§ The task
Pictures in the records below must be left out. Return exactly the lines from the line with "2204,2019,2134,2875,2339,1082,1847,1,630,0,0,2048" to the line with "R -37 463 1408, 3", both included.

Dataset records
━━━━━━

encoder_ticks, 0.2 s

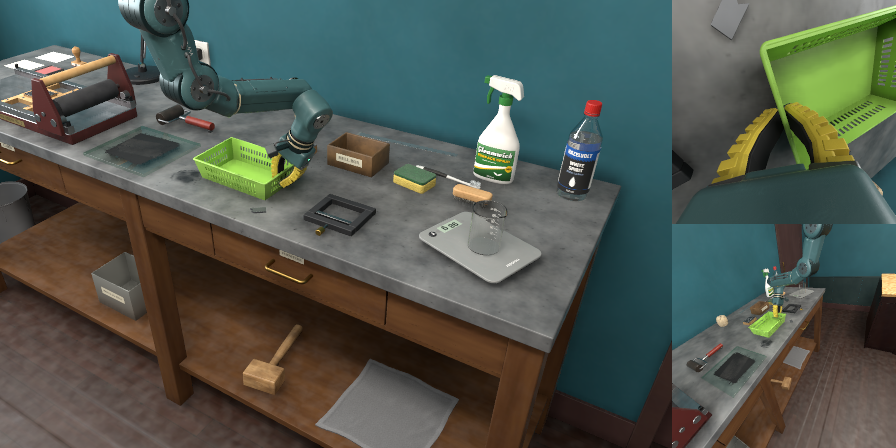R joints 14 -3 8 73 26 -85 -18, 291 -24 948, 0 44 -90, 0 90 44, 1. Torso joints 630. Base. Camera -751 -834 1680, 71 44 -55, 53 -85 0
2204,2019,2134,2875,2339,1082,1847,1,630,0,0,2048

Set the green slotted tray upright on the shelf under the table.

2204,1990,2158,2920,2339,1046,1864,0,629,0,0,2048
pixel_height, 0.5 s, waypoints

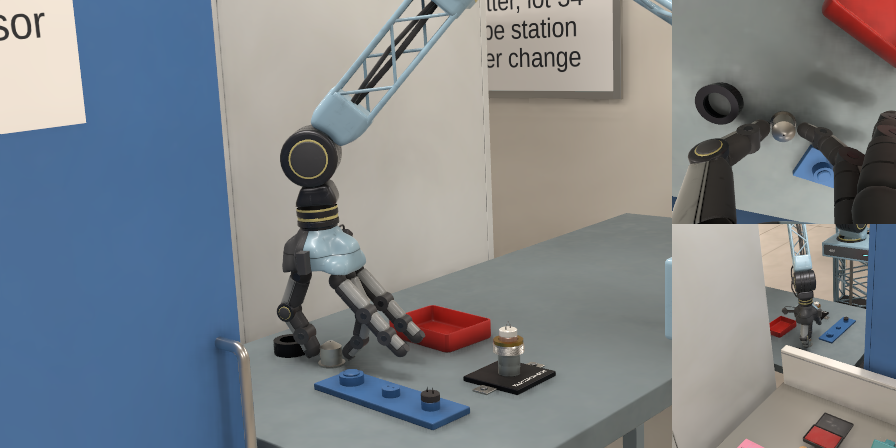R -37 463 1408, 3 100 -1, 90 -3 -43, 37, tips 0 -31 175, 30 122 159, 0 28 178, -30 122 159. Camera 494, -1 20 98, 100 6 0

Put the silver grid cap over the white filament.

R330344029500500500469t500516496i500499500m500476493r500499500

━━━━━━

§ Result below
2204,2019,2134,2875,2339,1082,1847,1,630,0,0,2048

Set the green slotted tray upright on the shelf under the table.

2204,1990,2158,2920,2339,1046,1864,0,629,0,0,2048
pixel_height, 0.5 s, waypoints

R -37 463 1408, 3 100 -1, 90 -3 -43, 37, tips 0 -31 175, 30 122 159, 0 28 178, -30 122 159. Camera 494, -1 20 98, 100 6 0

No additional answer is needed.